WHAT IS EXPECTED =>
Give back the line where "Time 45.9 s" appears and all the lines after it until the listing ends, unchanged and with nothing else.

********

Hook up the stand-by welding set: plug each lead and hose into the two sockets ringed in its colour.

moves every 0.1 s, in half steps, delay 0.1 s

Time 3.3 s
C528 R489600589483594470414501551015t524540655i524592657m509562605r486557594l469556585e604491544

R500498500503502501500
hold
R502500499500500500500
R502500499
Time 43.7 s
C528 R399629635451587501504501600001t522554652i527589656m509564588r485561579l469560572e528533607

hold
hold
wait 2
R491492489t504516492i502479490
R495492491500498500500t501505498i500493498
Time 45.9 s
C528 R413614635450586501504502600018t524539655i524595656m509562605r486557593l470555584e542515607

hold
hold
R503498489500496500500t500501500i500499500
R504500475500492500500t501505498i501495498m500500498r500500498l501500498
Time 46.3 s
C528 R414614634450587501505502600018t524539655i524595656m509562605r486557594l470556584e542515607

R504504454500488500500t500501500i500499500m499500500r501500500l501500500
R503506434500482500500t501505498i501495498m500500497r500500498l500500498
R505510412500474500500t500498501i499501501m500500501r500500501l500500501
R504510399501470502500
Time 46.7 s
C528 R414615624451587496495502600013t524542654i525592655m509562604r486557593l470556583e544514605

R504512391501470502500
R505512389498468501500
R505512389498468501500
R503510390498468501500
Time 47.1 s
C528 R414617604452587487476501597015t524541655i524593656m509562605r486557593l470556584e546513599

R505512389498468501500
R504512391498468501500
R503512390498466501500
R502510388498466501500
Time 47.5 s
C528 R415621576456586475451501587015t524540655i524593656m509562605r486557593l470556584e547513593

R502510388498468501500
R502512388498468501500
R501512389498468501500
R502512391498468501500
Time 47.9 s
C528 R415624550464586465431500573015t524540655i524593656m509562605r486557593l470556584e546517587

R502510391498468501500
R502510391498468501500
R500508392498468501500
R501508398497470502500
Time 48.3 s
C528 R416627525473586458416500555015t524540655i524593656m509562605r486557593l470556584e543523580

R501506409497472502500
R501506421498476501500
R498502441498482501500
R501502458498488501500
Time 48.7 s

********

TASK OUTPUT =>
Time 45.9 s
C528 R413614635450586501504502600018t524539655i524595656m509562605r486557593l470555584e542515607

hold
hold
R503498489500496500500t500501500i500499500
R504500475500492500500t501505498i501495498m500500498r500500498l501500498
Time 46.3 s
C528 R414614634450587501505502600018t524539655i524595656m509562605r486557594l470556584e542515607

R504504454500488500500t500501500i500499500m499500500r501500500l501500500
R503506434500482500500t501505498i501495498m500500497r500500498l500500498
R505510412500474500500t500498501i499501501m500500501r500500501l500500501
R504510399501470502500
Time 46.7 s
C528 R414615624451587496495502600013t524542654i525592655m509562604r486557593l470556583e544514605

R504512391501470502500
R505512389498468501500
R505512389498468501500
R503510390498468501500
Time 47.1 s
C528 R414617604452587487476501597015t524541655i524593656m509562605r486557593l470556584e546513599

R505512389498468501500
R504512391498468501500
R503512390498466501500
R502510388498466501500
Time 47.5 s
C528 R415621576456586475451501587015t524540655i524593656m509562605r486557593l470556584e547513593

R502510388498468501500
R502512388498468501500
R501512389498468501500
R502512391498468501500
Time 47.9 s
C528 R415624550464586465431500573015t524540655i524593656m509562605r486557593l470556584e546517587

R502510391498468501500
R502510391498468501500
R500508392498468501500
R501508398497470502500
Time 48.3 s
C528 R416627525473586458416500555015t524540655i524593656m509562605r486557593l470556584e543523580

R501506409497472502500
R501506421498476501500
R498502441498482501500
R501502458498488501500
Time 48.7 s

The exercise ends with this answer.